Programmed death ligand 1 is expressed by non-hodgkin lymphomas and inhibits the activity of tumor-associated T cells.

机构信息

Division of Hematology & Oncology, Department of Medicine, and Department of Pathology & Laboratory Medicine, University of California, Los Angeles, Los Angeles, California, USA.

出版信息

Clin Cancer Res. 2011 Jul 1;17(13):4232-44. doi: 10.1158/1078-0432.CCR-10-2660. Epub 2011 May 3.

DOI:10.1158/1078-0432.CCR-10-2660
PMID:21540239
Abstract

PURPOSE

Programmed death ligand 1 (PD-L1) is expressed on antigen-presenting cells and inhibits activation of T cells through its receptor PD-1. PD-L1 is aberrantly expressed on some epithelial malignancies and Hodgkin lymphomas and may prevent effective host antitumor immunity. The role of PD-L1 in non-Hodgkin lymphomas (NHL) is not well characterized.

EXPERIMENTAL DESIGN

PD-L1 expression was analyzed in cell lines and lymphoma specimens by using flow cytometry and immunohistochemistry. Functional activity of PD-L1 was studied by incubating irradiated lymphoma cells with allogeneic T cells with or without anti-PD-L1 blocking antibody; T-cell proliferation and IFN-γ secretion served as measures of T-cell activation. Similar experiments were conducted using cultures of primary lymphoma specimens containing host T cells.

RESULTS

PD-L1 was expressed uniformly by anaplastic large cell lymphoma (ALCL) cell lines, but rarely in B-cell NHL, confined to a subset of diffuse large B-cell lymphomas (DLBCL) with activated B-cell features (3 of 28 cell lines and 24% of primary DLBCL). Anti-PD-L1 blocking antibody boosted proliferation and IFN-γ secretion by allogeneic T cells responding to ALCL and DLBCL cells.
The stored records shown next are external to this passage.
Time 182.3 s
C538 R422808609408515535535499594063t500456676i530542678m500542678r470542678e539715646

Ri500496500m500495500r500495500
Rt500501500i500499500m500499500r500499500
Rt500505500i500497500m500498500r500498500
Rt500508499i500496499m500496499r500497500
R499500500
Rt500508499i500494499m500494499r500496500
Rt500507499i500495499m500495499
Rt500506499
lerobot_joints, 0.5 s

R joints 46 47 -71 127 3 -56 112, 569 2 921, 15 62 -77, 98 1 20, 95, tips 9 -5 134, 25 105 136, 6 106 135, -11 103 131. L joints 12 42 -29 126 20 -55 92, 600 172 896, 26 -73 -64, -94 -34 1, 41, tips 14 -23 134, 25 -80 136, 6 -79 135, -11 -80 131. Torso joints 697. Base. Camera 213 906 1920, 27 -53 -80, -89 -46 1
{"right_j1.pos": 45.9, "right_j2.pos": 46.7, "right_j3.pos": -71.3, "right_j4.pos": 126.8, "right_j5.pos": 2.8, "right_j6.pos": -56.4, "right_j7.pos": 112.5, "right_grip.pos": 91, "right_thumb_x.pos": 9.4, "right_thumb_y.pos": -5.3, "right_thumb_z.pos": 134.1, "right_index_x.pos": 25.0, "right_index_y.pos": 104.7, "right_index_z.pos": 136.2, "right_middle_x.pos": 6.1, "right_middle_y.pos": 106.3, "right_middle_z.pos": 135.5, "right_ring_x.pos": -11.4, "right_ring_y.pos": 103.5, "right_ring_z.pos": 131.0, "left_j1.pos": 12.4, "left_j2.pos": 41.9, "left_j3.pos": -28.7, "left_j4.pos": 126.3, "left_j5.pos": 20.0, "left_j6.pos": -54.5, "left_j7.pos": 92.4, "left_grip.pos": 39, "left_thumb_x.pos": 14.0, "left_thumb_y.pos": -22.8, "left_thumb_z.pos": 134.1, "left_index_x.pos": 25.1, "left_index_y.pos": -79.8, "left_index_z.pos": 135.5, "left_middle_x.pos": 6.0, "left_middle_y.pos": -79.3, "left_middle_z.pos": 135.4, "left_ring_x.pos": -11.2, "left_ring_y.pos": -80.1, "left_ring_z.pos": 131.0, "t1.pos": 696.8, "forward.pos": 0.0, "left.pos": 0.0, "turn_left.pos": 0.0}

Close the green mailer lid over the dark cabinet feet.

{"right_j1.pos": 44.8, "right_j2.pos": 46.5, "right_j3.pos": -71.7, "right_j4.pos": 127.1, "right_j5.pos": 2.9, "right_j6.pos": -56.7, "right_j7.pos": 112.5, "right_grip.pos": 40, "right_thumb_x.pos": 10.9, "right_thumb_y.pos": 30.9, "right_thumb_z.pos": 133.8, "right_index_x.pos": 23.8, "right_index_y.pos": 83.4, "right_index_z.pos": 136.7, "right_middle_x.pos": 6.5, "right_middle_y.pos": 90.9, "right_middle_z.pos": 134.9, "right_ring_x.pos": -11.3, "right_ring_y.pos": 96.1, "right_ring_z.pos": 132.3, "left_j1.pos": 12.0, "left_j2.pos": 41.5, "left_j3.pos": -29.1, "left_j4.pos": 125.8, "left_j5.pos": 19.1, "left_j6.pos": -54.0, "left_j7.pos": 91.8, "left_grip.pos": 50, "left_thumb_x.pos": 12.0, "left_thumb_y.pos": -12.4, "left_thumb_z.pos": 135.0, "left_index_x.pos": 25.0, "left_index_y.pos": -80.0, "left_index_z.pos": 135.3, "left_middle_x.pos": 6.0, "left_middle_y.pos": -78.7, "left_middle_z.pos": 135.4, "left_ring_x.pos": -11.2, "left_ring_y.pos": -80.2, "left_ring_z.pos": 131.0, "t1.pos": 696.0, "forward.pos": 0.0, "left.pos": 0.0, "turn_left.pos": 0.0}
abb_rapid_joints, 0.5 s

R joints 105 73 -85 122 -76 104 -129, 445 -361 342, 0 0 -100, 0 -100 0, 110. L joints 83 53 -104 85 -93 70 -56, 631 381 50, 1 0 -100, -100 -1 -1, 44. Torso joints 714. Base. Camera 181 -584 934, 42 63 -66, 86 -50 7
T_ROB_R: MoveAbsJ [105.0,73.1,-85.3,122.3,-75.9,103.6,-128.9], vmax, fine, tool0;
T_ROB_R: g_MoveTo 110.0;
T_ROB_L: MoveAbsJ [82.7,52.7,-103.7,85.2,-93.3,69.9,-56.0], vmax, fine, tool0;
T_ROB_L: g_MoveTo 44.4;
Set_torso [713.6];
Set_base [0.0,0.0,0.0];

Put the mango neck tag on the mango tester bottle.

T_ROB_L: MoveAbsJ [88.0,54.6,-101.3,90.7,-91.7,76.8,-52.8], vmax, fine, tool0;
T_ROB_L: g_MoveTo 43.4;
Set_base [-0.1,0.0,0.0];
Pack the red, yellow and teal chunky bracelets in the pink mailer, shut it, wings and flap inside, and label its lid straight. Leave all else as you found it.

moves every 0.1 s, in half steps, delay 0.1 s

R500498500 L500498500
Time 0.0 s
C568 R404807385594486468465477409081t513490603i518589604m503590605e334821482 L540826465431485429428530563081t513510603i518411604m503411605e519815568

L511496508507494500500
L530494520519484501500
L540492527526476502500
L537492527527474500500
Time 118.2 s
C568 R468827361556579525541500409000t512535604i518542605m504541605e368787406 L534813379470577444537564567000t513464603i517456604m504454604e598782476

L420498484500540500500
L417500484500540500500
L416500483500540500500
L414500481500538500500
In autologous cultures of primary ALCL and DLBCL, PD-L1 blockade enhanced secretion of inflammatory cytokines IFN-γ, granulocyte macrophage colony-stimulating factor, interleukin (IL)-1, IL-6, IL-8, IL-13, TNF-α, and macrophage inflammatory protein-1α. In establishing cell lines from an aggressive PD-L1(+) mature B-cell lymphoma, we also noted that PD-L1 expression could be lost under certain in vitro culture conditions.

CONCLUSIONS

PD-L1 may thwart effective antitumor immune responses and represents an attractive target for lymphoma immunotherapy.

摘要

目的

程序性死亡配体 1(PD-L1)在抗原呈递细胞上表达,并通过其受体 PD-1 抑制 T 细胞的激活。PD-L1 在一些上皮恶性肿瘤和霍奇金淋巴瘤中异常表达,可能阻止有效的宿主抗肿瘤免疫。PD-L1 在非霍奇金淋巴瘤(NHL)中的作用尚未得到很好的描述。

实验设计

通过流式细胞术和免疫组织化学分析细胞系和淋巴瘤标本中的 PD-L1 表达。通过用抗 PD-L1 阻断抗体孵育辐照的淋巴瘤细胞与同种异体 T 细胞,研究 PD-L1 的功能活性;T 细胞增殖和 IFN-γ 分泌作为 T 细胞激活的衡量标准。使用含有宿主 T 细胞的原发性淋巴瘤标本培养进行类似的实验。

结果

间变性大细胞淋巴瘤(ALCL)细胞系均匀表达 PD-L1,但 B 细胞 NHL 很少见,仅限于具有活化 B 细胞特征的弥漫性大 B 细胞淋巴瘤(DLBCL)亚组(28 个细胞系中的 3 个和 24%的原发性 DLBCL)。抗 PD-L1 阻断抗体增强了同种异体 T 细胞对 ALCL 和 DLBCL 细胞的增殖和 IFN-γ 分泌。在原发性 ALCL 和 DLBCL 的自体培养中,PD-L1 阻断增强了促炎细胞因子 IFN-γ、粒细胞巨噬细胞集落刺激因子、白细胞介素(IL)-1、IL-6、IL-8、IL-13、TNF-α 和巨噬细胞炎症蛋白-1α 的分泌。在建立表达 PD-L1(+)成熟 B 细胞淋巴瘤的细胞系时,我们还注意到 PD-L1 表达在某些体外培养条件下可能丢失。

结论

PD-L1 可能阻碍有效的抗肿瘤免疫反应,是淋巴瘤免疫治疗的一个有吸引力的靶点。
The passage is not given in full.